The Bersih founder and legal champion of reform and clean elections, Ambiga Shreenevasan provided a true and simple message when she spoke at the vigil to mark the jailed opposition leader Anwar Ibrahim’s birthday outside Sungai Buloh prison.
She said a united opposition would be the best birthday present anyone could offer Malaysia’s own Mandela and she reminded the now quarrelling forces against BN of Anwar’s unique abilities.
“Only Anwar Ibrahim could create an opposition front so strong that in 2013 they won the popular vote, we must never forget that”, she said.
This was of course the very reason why the jealous tyrant, which is what the present Prime Minister has now become, drove Anwar into jail in one of the most breath-taking examples of legal persecution in modern politics.
By cutting off its head Najib reckoned he had destroyed the opposition coalition – and at the moment it looks that way. Rather than coming stronger together to fight the injustice, many have started looking for ‘new’ or ‘future’ solutions. Some are saying that Anwar was flawed and is now ‘in the past’ and that opposition parties should ‘move on’ and look for new leaders and forget him in his cell.
However, you cannot ‘move on’ from your principles and you cannot abandon justice. The result has been quarrelling.
Indeed if there is one thing that all right-minded people of Malaysia can understand and unite in agreement over, it is that cooking up a politically motivated case against a popular leader and slamming him in jail (even after an acquittal in the High Court), which is what happened to Anwar, is a disgraceful and shocking crime, not just against him but against all the people of Malaysia.
Malaysians cannot move on with a clean conscience if they forget, ignore or abandon Anwar. Rather, those leaders of the future must loudly unite on this one point and hold to account the thieving liar who put their mentor into jail.
Even leaders of the past, who have disagreed with Anwar, while at times working alongside him, can only but agree that the monstrous abuse of the law during the so-called Sodomy 2 trial represents a shocking slur against the good name of Malaysia.
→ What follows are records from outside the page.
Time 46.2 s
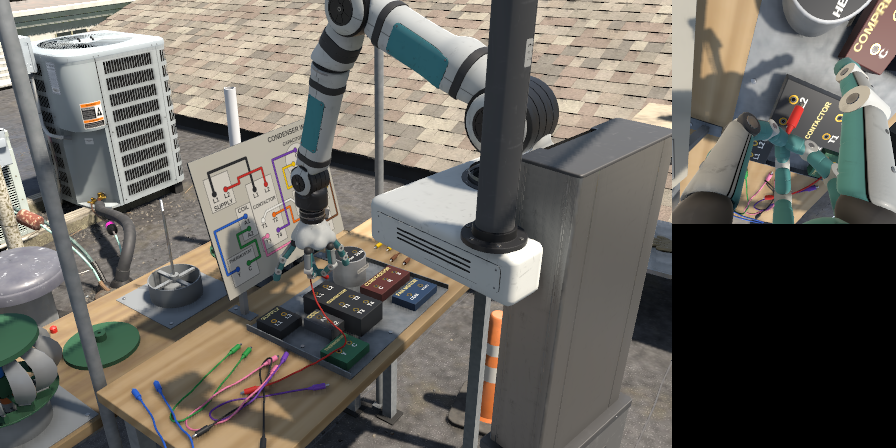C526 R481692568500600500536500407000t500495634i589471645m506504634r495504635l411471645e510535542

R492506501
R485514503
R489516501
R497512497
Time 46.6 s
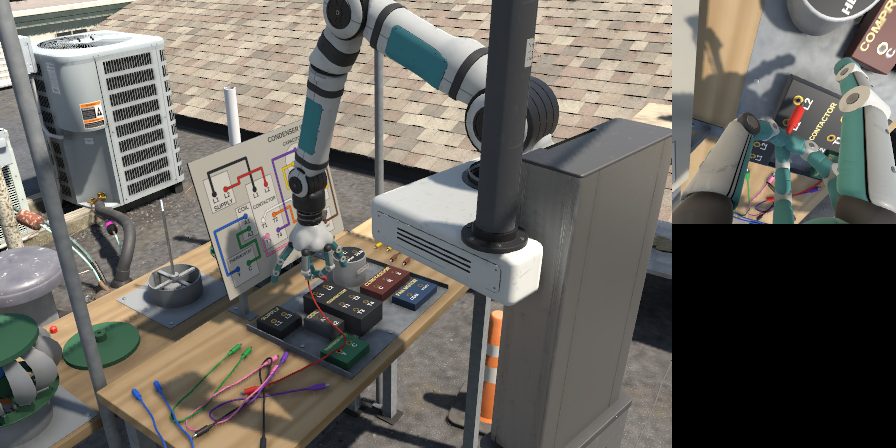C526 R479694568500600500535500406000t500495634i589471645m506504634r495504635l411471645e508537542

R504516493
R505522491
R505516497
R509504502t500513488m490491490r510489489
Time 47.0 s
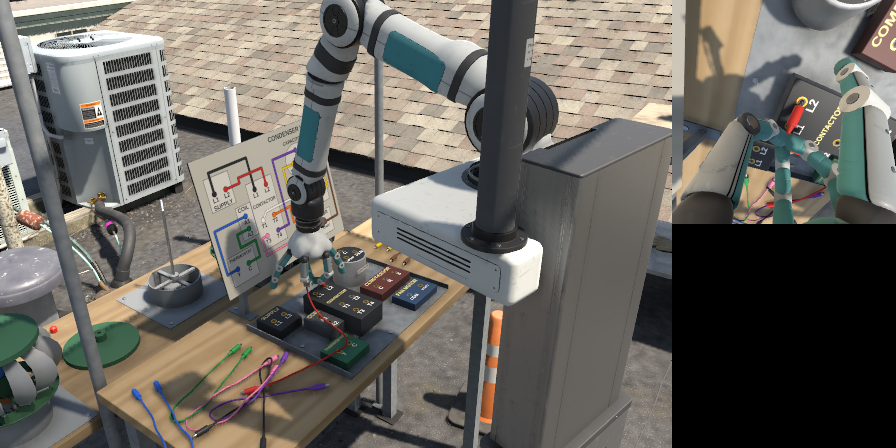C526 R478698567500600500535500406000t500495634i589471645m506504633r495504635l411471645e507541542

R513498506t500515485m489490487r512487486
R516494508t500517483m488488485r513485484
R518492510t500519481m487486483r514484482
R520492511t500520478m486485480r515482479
Indeed, from jail Anwar ought by rights to become an even more powerful unifying figure than he was when free. Because, not only the opposition, but all right-minded Malaysians who believe in justice should come together in the campaign for his release.
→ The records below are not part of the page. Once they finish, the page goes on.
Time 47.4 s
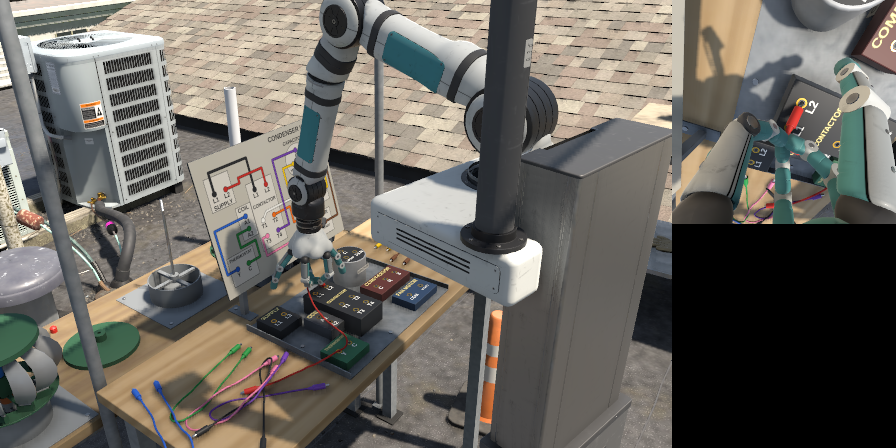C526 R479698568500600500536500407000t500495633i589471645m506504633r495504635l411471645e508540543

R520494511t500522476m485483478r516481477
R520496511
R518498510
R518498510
After all, it was Anwar who first courageously raised the alarm over 1MDB, without doubt awaking fear in the mind of the thief who is now exposed.
Key leaders from UMNO’s disaffected ranks seem more ready by the day to acknowledge that they can no longer endorse the cooked-up judgement brought against their political opponent for such low and ruthless political reasons.
Now is the time for those figures to do so in public.
They witnessed a trial that became a farce, where the present Prime Minister emerged as a central figure, having met with the alleged victim of sodomy just two days before he filed his complaint. Yet Najib lied about it twice.
They witnessed how the High Court threw out the cooked-up case for lack of evidence, only to have the new Prime Minister use all his force and powers to drive through an appeal of that acquittal and a conviction in the higher courts.
Even Najib’s own pet private lawyer was allowed to irregularly usurp the place of the public prosecutors in order to ensure the Prime Minister got the conviction he was determined to achieve against his rival.
Now Najib is targeting these same legal weapons against the other powerful opposition figure, Guan Eng. Like a deadly snake who patiently waits, Najib stalks and slowly suffocates his political enemies through a court system that he has brought under his own control.
Therefore, what was done to Anwar and will be done to others has become a symbol of all that is wrong in present day Malaysia and it must be put right before anything else can hope to see repair.
Factions who have failed to focus on putting right this central wrong have also failed to grasp the power of the simple message of this blatant injustice to a wider world.
The Prime Minister has stolen billions, but it is his opponents who get put in jail.
So, Malaysians should cease to tell themselves that they need to “move on” from the decades long persecution of Anwar. They need to stand by this brave political hero and reach out for more support.
In South Africa it took 27 years before Nelson Mandela was freed, but the dogged determination of his supporters made that day happen and it brought them unity.
Right minded Malaysians must demand the freedom of Anwar and much quicker than that. They all know who has committed the real crimes in Malaysia.